Lecture 32 - Sorting Algorithms

Logistics

HW6 due Friday / HW7 released shortly after
HW5 grades out soon, corrections regraded in < a week

Quick note - clarifying space complexity

Learning objectives

By the end of today, you should be able to:

Describe how different sorting algorithms work (bubble, insertion, merge, quick)
Analyze the time complexity of each sorting algorithm
Explain the merge sort and quicksort algorithms in detail

Motivation: Why do we care about sorting?

Sorting is everywhere:

Search results (Google, Amazon)
Leaderboards and rankings
File systems (sort by date, name, size)
Finding median, percentiles
Preparing data for efficient search

Many problems become easier with sorted data

Question: If you have two sorting algorithms with the same time-complexity, why might you prefer one to the other?

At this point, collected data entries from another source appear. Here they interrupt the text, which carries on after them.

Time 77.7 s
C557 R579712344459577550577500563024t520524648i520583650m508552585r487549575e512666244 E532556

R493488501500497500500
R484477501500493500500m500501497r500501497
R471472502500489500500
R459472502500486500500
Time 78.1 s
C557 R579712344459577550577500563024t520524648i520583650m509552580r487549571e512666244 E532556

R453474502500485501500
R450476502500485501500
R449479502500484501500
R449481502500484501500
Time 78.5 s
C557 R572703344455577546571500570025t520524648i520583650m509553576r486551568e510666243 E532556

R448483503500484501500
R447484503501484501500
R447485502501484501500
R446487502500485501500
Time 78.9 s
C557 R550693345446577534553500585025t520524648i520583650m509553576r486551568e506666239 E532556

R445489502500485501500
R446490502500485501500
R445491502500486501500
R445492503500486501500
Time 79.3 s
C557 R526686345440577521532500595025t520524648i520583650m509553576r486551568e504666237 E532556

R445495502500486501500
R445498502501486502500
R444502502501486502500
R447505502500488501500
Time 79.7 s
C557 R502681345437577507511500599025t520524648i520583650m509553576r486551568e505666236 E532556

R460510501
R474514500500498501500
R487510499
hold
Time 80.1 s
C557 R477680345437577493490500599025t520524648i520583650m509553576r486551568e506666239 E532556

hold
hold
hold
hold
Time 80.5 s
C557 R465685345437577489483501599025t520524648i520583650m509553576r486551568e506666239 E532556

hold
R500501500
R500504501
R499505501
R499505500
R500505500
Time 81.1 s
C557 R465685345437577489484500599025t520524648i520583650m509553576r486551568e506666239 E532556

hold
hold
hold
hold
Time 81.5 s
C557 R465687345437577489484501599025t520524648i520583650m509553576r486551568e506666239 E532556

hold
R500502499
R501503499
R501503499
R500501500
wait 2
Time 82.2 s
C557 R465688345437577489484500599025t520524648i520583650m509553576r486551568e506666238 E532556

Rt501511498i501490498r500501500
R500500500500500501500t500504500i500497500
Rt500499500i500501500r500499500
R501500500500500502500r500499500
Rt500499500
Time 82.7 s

Bubble Sort: The simplest (and slowest!)

Idea: Repeatedly swap adjacent elements if they're in wrong order

Demo on the board

Algorithm:

Compare arr[0] and arr[1], swap if needed
Compare arr[1] and arr[2], swap if needed
Continue to end of array
Repeat until no swaps needed

Example: Sort [5, 2, 8, 1, 9]

Pass 1: [5,2,8,1,9] -> [2,5,8,1,9] -> [2,5,8,1,9] -> [2,5,1,8,9] -> [2,5,1,8,9]
Pass 2: [2,5,1,8,9] -> [2,1,5,8,9] -> [2,1,5,8,9]
Pass 3: [1,2,5,8,9] -> Done!

Bubble sort complexity

#![allow(unused)]
fn main() {
fn bubble_sort(arr: &mut [i32]) {
    let n = arr.len();
    for i in 0..n {                    // Outer loop: n times
        for j in 0..n-i-1 {            // Inner loop: ~n times (average)
            if arr[j] > arr[j+1] {
                arr.swap(j, j+1);      // O(1)
            }
        }
    }
}
}

Analysis:

Time complexity: O(n^2) - nested loops
Space complexity: O(1) - sorts in place
Stable: Yes - equal elements stay in order
Best case: O(n) if already sorted (with optimization)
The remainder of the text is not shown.